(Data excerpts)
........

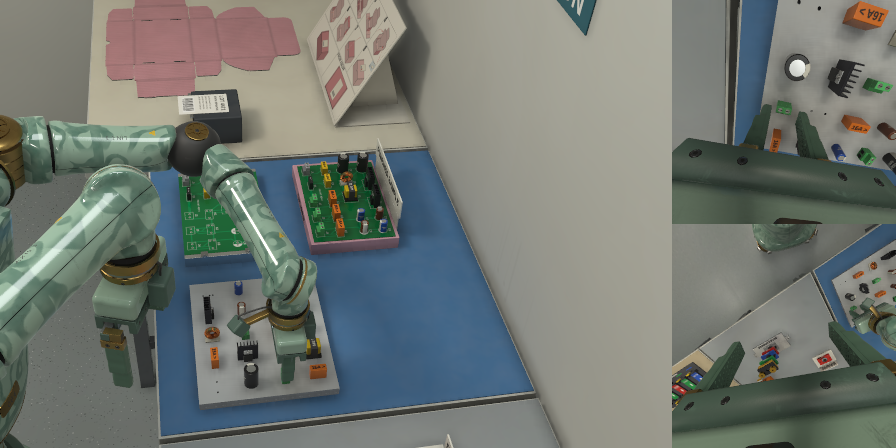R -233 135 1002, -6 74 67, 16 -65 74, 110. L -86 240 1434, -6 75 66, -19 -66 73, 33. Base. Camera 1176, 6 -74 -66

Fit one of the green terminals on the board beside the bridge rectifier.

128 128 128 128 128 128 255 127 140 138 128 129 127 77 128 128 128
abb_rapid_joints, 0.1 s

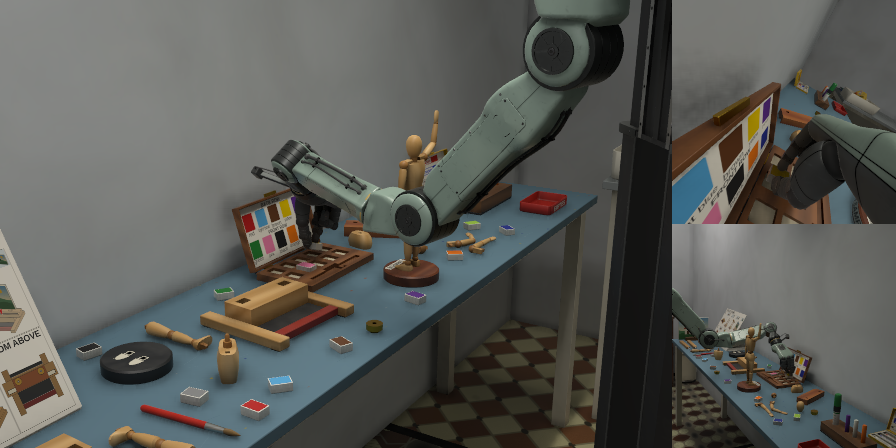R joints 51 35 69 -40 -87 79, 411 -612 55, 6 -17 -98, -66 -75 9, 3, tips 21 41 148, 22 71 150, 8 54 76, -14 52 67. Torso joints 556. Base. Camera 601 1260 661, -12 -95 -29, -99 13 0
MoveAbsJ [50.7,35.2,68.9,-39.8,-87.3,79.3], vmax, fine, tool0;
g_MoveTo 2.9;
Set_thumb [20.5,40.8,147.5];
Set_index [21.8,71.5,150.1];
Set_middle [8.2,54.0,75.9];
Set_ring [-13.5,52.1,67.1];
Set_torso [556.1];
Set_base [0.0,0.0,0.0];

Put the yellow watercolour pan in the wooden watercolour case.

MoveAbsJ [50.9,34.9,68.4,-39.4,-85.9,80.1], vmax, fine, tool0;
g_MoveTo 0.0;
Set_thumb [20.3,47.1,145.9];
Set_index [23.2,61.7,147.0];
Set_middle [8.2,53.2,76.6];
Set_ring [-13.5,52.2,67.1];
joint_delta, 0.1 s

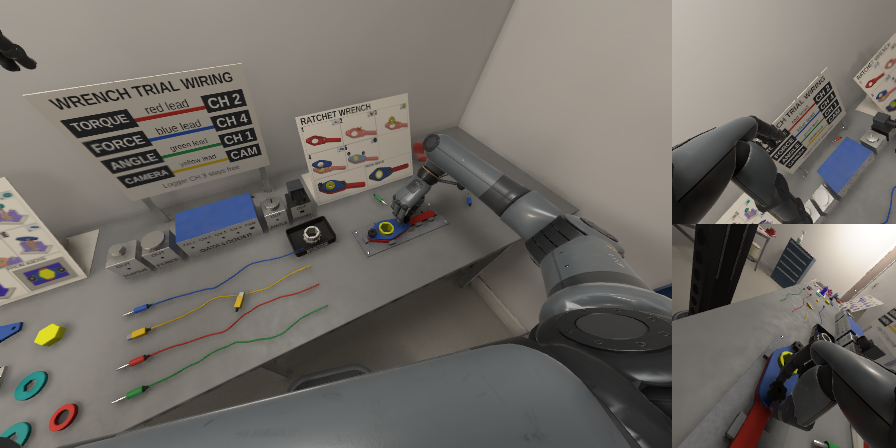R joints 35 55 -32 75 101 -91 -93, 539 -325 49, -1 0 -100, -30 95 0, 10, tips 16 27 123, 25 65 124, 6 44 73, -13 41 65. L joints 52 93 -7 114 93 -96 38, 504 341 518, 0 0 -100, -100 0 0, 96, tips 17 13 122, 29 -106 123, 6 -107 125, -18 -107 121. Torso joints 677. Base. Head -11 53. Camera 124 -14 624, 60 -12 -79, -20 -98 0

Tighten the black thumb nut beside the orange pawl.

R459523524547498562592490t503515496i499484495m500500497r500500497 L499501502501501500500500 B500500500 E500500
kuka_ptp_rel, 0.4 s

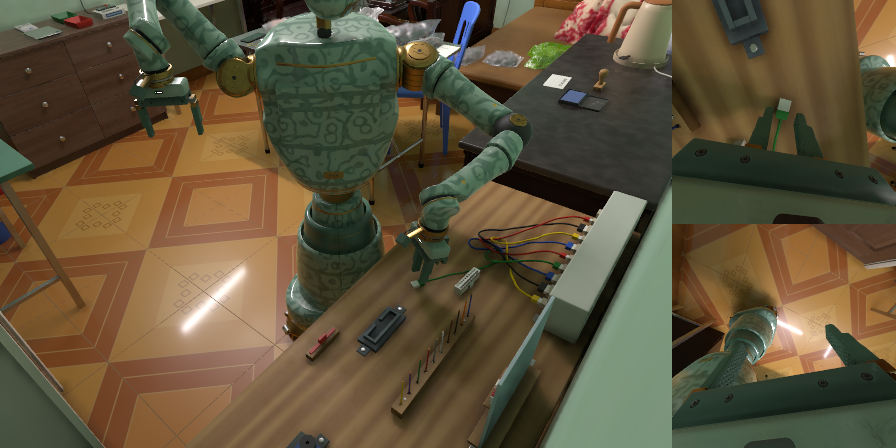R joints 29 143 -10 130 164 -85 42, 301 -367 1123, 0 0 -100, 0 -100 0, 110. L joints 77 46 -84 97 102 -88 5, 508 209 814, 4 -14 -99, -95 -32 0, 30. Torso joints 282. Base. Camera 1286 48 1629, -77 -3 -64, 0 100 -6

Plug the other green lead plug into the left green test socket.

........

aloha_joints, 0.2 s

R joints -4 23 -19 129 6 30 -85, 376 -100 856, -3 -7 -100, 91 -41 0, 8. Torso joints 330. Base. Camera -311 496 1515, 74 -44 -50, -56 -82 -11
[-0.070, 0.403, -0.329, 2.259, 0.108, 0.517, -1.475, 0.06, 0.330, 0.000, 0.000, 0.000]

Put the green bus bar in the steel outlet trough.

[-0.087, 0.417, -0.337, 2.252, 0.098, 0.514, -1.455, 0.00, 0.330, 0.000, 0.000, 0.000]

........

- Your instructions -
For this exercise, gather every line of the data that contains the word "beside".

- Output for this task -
Fit one of the green terminals on the board beside the bridge rectifier.
Tighten the black thumb nut beside the orange pawl.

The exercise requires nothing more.